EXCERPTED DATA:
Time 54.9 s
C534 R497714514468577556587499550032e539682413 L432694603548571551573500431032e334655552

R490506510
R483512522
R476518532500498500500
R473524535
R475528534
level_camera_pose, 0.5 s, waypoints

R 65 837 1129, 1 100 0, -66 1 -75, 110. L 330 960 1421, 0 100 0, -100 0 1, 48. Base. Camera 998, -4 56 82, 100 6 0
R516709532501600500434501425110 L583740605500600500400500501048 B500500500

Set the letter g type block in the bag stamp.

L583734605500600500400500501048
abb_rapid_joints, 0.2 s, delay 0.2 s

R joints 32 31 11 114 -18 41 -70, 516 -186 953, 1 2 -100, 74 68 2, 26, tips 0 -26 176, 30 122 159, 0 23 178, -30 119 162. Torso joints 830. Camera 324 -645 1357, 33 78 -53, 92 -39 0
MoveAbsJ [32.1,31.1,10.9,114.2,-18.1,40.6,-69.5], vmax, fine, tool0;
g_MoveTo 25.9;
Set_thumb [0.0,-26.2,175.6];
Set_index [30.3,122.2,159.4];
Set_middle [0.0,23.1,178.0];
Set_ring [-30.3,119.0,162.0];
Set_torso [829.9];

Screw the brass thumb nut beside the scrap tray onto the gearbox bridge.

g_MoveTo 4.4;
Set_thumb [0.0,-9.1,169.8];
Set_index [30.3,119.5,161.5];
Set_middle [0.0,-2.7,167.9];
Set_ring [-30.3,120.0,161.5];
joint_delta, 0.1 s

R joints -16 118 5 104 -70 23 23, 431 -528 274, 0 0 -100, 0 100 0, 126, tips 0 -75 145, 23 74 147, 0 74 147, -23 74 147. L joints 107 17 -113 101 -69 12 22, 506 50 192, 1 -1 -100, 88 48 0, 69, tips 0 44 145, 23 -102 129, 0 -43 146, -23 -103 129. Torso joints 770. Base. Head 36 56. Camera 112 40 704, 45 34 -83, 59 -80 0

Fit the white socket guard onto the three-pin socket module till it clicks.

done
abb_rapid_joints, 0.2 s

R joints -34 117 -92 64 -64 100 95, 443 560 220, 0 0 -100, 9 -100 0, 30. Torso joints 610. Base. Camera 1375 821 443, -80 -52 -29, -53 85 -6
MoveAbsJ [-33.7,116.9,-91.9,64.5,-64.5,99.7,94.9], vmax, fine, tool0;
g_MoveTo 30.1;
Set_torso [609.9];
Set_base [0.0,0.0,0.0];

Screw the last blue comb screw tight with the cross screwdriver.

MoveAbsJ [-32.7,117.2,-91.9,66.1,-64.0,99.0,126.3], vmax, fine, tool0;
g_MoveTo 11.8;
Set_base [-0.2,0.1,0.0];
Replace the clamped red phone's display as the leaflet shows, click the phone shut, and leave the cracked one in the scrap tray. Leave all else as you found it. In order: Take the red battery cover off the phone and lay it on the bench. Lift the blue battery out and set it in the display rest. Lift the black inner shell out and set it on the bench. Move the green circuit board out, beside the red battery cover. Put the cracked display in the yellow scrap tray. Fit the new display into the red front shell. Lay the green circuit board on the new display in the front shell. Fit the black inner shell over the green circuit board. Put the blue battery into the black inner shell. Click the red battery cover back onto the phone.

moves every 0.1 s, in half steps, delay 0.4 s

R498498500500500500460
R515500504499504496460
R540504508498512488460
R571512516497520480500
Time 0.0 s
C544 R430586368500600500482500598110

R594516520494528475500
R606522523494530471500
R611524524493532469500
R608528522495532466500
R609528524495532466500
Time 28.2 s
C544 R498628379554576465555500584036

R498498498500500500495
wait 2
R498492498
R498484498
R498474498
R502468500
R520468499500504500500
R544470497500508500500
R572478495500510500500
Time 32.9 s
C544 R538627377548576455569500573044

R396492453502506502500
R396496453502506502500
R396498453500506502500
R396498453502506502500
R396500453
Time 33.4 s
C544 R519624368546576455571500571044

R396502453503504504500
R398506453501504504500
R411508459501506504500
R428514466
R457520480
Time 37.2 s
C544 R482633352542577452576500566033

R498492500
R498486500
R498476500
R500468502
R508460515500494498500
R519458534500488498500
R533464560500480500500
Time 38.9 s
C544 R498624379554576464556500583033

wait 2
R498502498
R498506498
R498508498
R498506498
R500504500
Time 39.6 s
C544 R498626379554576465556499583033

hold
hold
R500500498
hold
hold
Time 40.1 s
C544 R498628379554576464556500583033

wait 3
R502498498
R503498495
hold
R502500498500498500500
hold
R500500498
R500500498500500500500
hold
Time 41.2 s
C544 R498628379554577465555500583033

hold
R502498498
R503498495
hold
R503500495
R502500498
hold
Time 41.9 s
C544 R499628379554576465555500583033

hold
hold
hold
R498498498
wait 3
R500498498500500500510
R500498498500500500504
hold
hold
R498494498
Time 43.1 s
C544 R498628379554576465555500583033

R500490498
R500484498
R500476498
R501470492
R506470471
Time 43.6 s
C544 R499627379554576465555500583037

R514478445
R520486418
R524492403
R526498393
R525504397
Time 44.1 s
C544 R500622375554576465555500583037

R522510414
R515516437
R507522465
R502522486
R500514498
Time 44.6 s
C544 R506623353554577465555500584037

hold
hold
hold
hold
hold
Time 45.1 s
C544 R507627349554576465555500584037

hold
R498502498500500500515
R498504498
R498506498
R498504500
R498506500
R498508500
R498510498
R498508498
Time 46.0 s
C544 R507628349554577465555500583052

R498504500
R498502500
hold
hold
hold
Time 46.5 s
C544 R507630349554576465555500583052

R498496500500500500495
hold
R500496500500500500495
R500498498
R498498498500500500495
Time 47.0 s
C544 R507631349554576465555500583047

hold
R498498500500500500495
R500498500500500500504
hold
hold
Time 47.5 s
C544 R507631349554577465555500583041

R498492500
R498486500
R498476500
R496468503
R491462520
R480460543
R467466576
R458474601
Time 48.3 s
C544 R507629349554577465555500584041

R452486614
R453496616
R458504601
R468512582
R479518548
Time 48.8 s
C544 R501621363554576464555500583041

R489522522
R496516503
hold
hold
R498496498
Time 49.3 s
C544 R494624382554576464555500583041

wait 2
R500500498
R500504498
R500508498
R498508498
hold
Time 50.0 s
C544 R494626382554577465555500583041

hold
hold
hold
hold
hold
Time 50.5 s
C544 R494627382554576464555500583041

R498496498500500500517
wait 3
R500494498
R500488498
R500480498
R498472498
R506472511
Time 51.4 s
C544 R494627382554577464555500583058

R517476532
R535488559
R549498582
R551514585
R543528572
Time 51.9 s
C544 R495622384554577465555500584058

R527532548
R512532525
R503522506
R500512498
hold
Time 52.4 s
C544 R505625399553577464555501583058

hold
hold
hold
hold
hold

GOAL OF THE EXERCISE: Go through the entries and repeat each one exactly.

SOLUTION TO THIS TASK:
Time 54.9 s
C534 R497714514468577556587499550032e539682413 L432694603548571551573500431032e334655552

R490506510
R483512522
R476518532500498500500
R473524535
R475528534
level_camera_pose, 0.5 s, waypoints

R 65 837 1129, 1 100 0, -66 1 -75, 110. L 330 960 1421, 0 100 0, -100 0 1, 48. Base. Camera 998, -4 56 82, 100 6 0
R516709532501600500434501425110 L583740605500600500400500501048 B500500500

Set the letter g type block in the bag stamp.

L583734605500600500400500501048
abb_rapid_joints, 0.2 s, delay 0.2 s

R joints 32 31 11 114 -18 41 -70, 516 -186 953, 1 2 -100, 74 68 2, 26, tips 0 -26 176, 30 122 159, 0 23 178, -30 119 162. Torso joints 830. Camera 324 -645 1357, 33 78 -53, 92 -39 0
MoveAbsJ [32.1,31.1,10.9,114.2,-18.1,40.6,-69.5], vmax, fine, tool0;
g_MoveTo 25.9;
Set_thumb [0.0,-26.2,175.6];
Set_index [30.3,122.2,159.4];
Set_middle [0.0,23.1,178.0];
Set_ring [-30.3,119.0,162.0];
Set_torso [829.9];

Screw the brass thumb nut beside the scrap tray onto the gearbox bridge.

g_MoveTo 4.4;
Set_thumb [0.0,-9.1,169.8];
Set_index [30.3,119.5,161.5];
Set_middle [0.0,-2.7,167.9];
Set_ring [-30.3,120.0,161.5];
joint_delta, 0.1 s

R joints -16 118 5 104 -70 23 23, 431 -528 274, 0 0 -100, 0 100 0, 126, tips 0 -75 145, 23 74 147, 0 74 147, -23 74 147. L joints 107 17 -113 101 -69 12 22, 506 50 192, 1 -1 -100, 88 48 0, 69, tips 0 44 145, 23 -102 129, 0 -43 146, -23 -103 129. Torso joints 770. Base. Head 36 56. Camera 112 40 704, 45 34 -83, 59 -80 0

Fit the white socket guard onto the three-pin socket module till it clicks.

done
abb_rapid_joints, 0.2 s

R joints -34 117 -92 64 -64 100 95, 443 560 220, 0 0 -100, 9 -100 0, 30. Torso joints 610. Base. Camera 1375 821 443, -80 -52 -29, -53 85 -6
MoveAbsJ [-33.7,116.9,-91.9,64.5,-64.5,99.7,94.9], vmax, fine, tool0;
g_MoveTo 30.1;
Set_torso [609.9];
Set_base [0.0,0.0,0.0];

Screw the last blue comb screw tight with the cross screwdriver.

MoveAbsJ [-32.7,117.2,-91.9,66.1,-64.0,99.0,126.3], vmax, fine, tool0;
g_MoveTo 11.8;
Set_base [-0.2,0.1,0.0];
Replace the clamped red phone's display as the leaflet shows, click the phone shut, and leave the cracked one in the scrap tray. Leave all else as you found it. In order: Take the red battery cover off the phone and lay it on the bench. Lift the blue battery out and set it in the display rest. Lift the black inner shell out and set it on the bench. Move the green circuit board out, beside the red battery cover. Put the cracked display in the yellow scrap tray. Fit the new display into the red front shell. Lay the green circuit board on the new display in the front shell. Fit the black inner shell over the green circuit board. Put the blue battery into the black inner shell. Click the red battery cover back onto the phone.

moves every 0.1 s, in half steps, delay 0.4 s

R498498500500500500460
R515500504499504496460
R540504508498512488460
R571512516497520480500
Time 0.0 s
C544 R430586368500600500482500598110

R594516520494528475500
R606522523494530471500
R611524524493532469500
R608528522495532466500
R609528524495532466500
Time 28.2 s
C544 R498628379554576465555500584036

R498498498500500500495
wait 2
R498492498
R498484498
R498474498
R502468500
R520468499500504500500
R544470497500508500500
R572478495500510500500
Time 32.9 s
C544 R538627377548576455569500573044

R396492453502506502500
R396496453502506502500
R396498453500506502500
R396498453502506502500
R396500453
Time 33.4 s
C544 R519624368546576455571500571044

R396502453503504504500
R398506453501504504500
R411508459501506504500
R428514466
R457520480
Time 37.2 s
C544 R482633352542577452576500566033

R498492500
R498486500
R498476500
R500468502
R508460515500494498500
R519458534500488498500
R533464560500480500500
Time 38.9 s
C544 R498624379554576464556500583033

wait 2
R498502498
R498506498
R498508498
R498506498
R500504500
Time 39.6 s
C544 R498626379554576465556499583033

hold
hold
R500500498
hold
hold
Time 40.1 s
C544 R498628379554576464556500583033

wait 3
R502498498
R503498495
hold
R502500498500498500500
hold
R500500498
R500500498500500500500
hold
Time 41.2 s
C544 R498628379554577465555500583033

hold
R502498498
R503498495
hold
R503500495
R502500498
hold
Time 41.9 s
C544 R499628379554576465555500583033

hold
hold
hold
R498498498
wait 3
R500498498500500500510
R500498498500500500504
hold
hold
R498494498
Time 43.1 s
C544 R498628379554576465555500583033

R500490498
R500484498
R500476498
R501470492
R506470471
Time 43.6 s
C544 R499627379554576465555500583037

R514478445
R520486418
R524492403
R526498393
R525504397
Time 44.1 s
C544 R500622375554576465555500583037

R522510414
R515516437
R507522465
R502522486
R500514498
Time 44.6 s
C544 R506623353554577465555500584037

hold
hold
hold
hold
hold
Time 45.1 s
C544 R507627349554576465555500584037

hold
R498502498500500500515
R498504498
R498506498
R498504500
R498506500
R498508500
R498510498
R498508498
Time 46.0 s
C544 R507628349554577465555500583052

R498504500
R498502500
hold
hold
hold
Time 46.5 s
C544 R507630349554576465555500583052

R498496500500500500495
hold
R500496500500500500495
R500498498
R498498498500500500495
Time 47.0 s
C544 R507631349554576465555500583047

hold
R498498500500500500495
R500498500500500500504
hold
hold
Time 47.5 s
C544 R507631349554577465555500583041

R498492500
R498486500
R498476500
R496468503
R491462520
R480460543
R467466576
R458474601
Time 48.3 s
C544 R507629349554577465555500584041

R452486614
R453496616
R458504601
R468512582
R479518548
Time 48.8 s
C544 R501621363554576464555500583041

R489522522
R496516503
hold
hold
R498496498
Time 49.3 s
C544 R494624382554576464555500583041

wait 2
R500500498
R500504498
R500508498
R498508498
hold
Time 50.0 s
C544 R494626382554577465555500583041

hold
hold
hold
hold
hold
Time 50.5 s
C544 R494627382554576464555500583041

R498496498500500500517
wait 3
R500494498
R500488498
R500480498
R498472498
R506472511
Time 51.4 s
C544 R494627382554577464555500583058

R517476532
R535488559
R549498582
R551514585
R543528572
Time 51.9 s
C544 R495622384554577465555500584058

R527532548
R512532525
R503522506
R500512498
hold
Time 52.4 s
C544 R505625399553577464555501583058

hold
hold
hold
hold
hold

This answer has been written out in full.